Revert a CAF?

[Simon Marlow]

On 07/12/11 15:16, Twan van Laarhoven wrote:
> On 06/12/11 18:48, wren ng thornton wrote:
>> So, I have an optimization/internals question. Does the GHC API have any
>> hooks for being able to revert a CAF to the original expression, thus
>> discarding the previously computed result?
>>
>> ...
>>
>> I could hack something together based on unsafePerformIO and top-level
>> IORefs, and it's clear that this is in fact a safe thing to do, but I'm
>> worried about the semantic issues inherent in unsafePerformIOed
>> top-level IORefs (e.g., the fact that their scope isn't particularly
>> well defined: is it per library instance? per runtime?...).
>> Unfortunately, for what I'm doing, it isn't really feasible to just
>> leave the IO type in there nor to pass around the infinite list so we
>> can use scoping rules to decide when to free it.
>
> How bad is the IORef solution really?
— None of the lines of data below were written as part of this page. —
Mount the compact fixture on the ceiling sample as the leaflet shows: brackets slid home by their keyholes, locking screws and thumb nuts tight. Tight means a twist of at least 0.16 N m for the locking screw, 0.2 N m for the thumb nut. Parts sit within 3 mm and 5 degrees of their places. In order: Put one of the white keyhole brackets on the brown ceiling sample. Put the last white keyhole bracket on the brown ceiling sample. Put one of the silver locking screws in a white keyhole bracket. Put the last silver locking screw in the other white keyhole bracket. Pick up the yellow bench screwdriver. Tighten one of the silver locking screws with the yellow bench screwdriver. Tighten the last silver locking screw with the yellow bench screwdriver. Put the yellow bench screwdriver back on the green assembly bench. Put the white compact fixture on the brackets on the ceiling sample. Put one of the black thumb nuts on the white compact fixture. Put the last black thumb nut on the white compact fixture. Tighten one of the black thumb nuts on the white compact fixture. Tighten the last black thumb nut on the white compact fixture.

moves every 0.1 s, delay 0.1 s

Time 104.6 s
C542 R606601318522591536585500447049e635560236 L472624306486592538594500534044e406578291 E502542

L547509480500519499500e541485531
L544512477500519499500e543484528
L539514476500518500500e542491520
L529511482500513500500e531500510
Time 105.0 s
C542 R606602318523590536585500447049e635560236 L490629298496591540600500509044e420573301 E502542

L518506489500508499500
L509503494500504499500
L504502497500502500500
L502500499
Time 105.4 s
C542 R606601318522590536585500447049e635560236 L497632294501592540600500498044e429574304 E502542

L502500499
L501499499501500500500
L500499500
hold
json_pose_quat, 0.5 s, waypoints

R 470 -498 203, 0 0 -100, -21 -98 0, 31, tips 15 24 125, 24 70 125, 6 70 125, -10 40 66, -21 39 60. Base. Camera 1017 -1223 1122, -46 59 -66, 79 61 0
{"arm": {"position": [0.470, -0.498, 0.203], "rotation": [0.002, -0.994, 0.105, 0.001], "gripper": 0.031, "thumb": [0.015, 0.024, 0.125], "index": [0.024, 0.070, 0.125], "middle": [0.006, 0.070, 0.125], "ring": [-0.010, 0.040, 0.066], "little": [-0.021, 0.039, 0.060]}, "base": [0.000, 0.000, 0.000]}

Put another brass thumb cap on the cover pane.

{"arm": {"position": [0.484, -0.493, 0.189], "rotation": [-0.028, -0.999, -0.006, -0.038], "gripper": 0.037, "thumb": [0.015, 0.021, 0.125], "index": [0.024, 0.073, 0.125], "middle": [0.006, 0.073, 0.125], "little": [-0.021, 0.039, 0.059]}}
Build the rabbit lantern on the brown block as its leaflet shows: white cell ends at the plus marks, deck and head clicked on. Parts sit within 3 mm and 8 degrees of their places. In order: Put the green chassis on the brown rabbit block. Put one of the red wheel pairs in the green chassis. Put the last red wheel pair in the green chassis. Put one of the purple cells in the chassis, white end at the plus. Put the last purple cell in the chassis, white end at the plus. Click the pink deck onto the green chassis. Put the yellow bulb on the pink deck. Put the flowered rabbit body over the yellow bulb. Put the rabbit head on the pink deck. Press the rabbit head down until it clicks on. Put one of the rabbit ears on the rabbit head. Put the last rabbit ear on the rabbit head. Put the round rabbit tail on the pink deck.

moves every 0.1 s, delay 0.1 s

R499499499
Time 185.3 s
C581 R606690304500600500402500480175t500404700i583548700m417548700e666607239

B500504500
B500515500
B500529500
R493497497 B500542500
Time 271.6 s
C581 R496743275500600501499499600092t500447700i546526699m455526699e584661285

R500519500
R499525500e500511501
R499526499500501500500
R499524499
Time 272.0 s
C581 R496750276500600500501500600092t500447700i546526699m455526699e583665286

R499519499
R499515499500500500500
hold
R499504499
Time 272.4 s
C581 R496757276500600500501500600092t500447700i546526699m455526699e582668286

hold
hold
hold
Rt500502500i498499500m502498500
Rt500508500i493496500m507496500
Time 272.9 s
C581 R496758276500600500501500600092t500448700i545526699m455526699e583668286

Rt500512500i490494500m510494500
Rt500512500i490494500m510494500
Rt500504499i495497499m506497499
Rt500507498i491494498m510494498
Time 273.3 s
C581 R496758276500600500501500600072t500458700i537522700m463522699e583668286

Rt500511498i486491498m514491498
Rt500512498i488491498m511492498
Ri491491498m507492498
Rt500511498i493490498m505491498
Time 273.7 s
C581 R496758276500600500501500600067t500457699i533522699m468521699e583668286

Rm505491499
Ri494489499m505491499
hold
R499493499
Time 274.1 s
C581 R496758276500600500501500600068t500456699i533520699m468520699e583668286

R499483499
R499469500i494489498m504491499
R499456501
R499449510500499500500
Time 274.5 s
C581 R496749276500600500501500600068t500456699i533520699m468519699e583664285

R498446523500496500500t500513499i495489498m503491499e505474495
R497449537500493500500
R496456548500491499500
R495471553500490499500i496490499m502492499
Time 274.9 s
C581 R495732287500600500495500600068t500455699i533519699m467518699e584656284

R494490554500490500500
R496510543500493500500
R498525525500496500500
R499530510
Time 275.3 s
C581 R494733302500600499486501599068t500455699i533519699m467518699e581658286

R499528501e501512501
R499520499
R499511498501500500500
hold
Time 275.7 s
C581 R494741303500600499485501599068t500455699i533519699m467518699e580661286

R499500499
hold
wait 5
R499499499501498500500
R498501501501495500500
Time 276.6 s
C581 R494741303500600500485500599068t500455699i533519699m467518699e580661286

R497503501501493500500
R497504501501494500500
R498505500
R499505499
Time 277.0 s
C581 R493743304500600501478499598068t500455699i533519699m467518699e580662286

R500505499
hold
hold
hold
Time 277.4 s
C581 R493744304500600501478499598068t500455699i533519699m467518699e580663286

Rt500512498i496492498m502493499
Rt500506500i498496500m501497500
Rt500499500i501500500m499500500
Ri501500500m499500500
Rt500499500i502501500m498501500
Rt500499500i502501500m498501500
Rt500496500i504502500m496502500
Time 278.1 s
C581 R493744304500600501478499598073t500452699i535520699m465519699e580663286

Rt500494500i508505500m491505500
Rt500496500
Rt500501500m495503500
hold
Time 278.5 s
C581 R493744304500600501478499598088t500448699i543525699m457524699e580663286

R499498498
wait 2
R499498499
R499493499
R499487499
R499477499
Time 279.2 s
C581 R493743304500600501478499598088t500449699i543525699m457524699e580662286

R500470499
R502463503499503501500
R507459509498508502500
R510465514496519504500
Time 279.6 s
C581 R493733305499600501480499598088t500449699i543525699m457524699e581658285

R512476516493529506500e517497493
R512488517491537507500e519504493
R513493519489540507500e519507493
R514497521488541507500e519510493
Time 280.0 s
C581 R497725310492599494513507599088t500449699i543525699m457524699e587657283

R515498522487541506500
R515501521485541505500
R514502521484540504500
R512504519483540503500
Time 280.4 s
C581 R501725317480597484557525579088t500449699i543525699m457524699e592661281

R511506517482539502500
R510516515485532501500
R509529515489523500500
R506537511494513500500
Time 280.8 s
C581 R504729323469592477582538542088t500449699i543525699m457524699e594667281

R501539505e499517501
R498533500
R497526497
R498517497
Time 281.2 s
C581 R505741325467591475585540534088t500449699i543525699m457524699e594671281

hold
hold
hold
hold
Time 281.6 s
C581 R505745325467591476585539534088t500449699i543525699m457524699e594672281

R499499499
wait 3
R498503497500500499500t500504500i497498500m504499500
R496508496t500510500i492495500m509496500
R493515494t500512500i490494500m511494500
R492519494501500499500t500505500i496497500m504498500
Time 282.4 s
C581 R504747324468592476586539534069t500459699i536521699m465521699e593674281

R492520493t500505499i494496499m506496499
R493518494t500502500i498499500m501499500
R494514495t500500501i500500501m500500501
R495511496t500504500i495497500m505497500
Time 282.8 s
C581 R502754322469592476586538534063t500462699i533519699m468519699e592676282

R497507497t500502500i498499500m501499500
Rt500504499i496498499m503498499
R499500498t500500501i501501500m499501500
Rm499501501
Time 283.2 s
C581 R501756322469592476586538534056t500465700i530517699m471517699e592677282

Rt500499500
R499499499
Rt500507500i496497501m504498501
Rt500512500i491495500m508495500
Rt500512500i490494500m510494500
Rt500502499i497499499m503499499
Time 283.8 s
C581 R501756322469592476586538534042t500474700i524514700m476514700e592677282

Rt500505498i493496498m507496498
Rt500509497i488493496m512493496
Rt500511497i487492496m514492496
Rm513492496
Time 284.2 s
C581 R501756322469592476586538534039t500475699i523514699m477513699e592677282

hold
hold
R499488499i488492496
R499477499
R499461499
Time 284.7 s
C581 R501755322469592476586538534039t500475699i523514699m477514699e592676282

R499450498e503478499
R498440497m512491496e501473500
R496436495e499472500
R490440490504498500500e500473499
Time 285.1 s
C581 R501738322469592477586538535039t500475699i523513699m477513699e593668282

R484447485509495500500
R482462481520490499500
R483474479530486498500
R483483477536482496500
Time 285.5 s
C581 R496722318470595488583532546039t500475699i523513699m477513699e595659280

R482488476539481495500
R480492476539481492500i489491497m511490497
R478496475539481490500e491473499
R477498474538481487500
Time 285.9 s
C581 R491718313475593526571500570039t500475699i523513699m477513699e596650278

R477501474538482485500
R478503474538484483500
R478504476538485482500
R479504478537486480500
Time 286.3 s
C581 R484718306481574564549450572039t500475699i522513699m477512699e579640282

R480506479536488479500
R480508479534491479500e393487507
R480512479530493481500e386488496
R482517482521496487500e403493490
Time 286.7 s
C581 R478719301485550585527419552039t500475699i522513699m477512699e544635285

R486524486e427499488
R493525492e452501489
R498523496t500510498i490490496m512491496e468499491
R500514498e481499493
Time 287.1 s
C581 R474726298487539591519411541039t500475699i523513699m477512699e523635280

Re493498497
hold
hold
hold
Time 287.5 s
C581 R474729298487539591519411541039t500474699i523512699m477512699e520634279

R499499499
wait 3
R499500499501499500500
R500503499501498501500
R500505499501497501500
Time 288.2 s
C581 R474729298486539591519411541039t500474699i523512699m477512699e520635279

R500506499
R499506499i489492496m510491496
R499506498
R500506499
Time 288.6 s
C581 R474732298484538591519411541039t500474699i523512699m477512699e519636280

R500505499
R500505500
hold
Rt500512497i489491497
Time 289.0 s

I.e. can someone more well versed
> in ghc internals tell me why this wouldn't work?
>
> type CAF a = IORef (() -> a, a)
> mkCAF :: (() -> a) -> a
> mkCAF f = unsafePerformIO $ newIORef (f, f ())
> getCAF :: CAF a -> a
> getCAF = snd . unsafeDupablePerformIO . readIORef
> resetCAF :: CAF a -> IO ()
> resetCAF = modifyIORef $ \(f,_) -> (f, f ())
>
> myCAF :: CAF [Int]
> myCAF = mkCAF $ \_ -> [1..1000000]
> {-# NOINLINE myCAF #-}

What will happen here is that GHC will transform it to:

x = [1..1000000]
myCAF = mkCAF $ \_ -> x

and you're no better off.  This will always happen with a function of 
type () -> a, because by definition the return value does not depend on 
the argument, so the contents will always be lifted out.

You could use -fno-full-laziness I suppose...

Cheers,
	Simon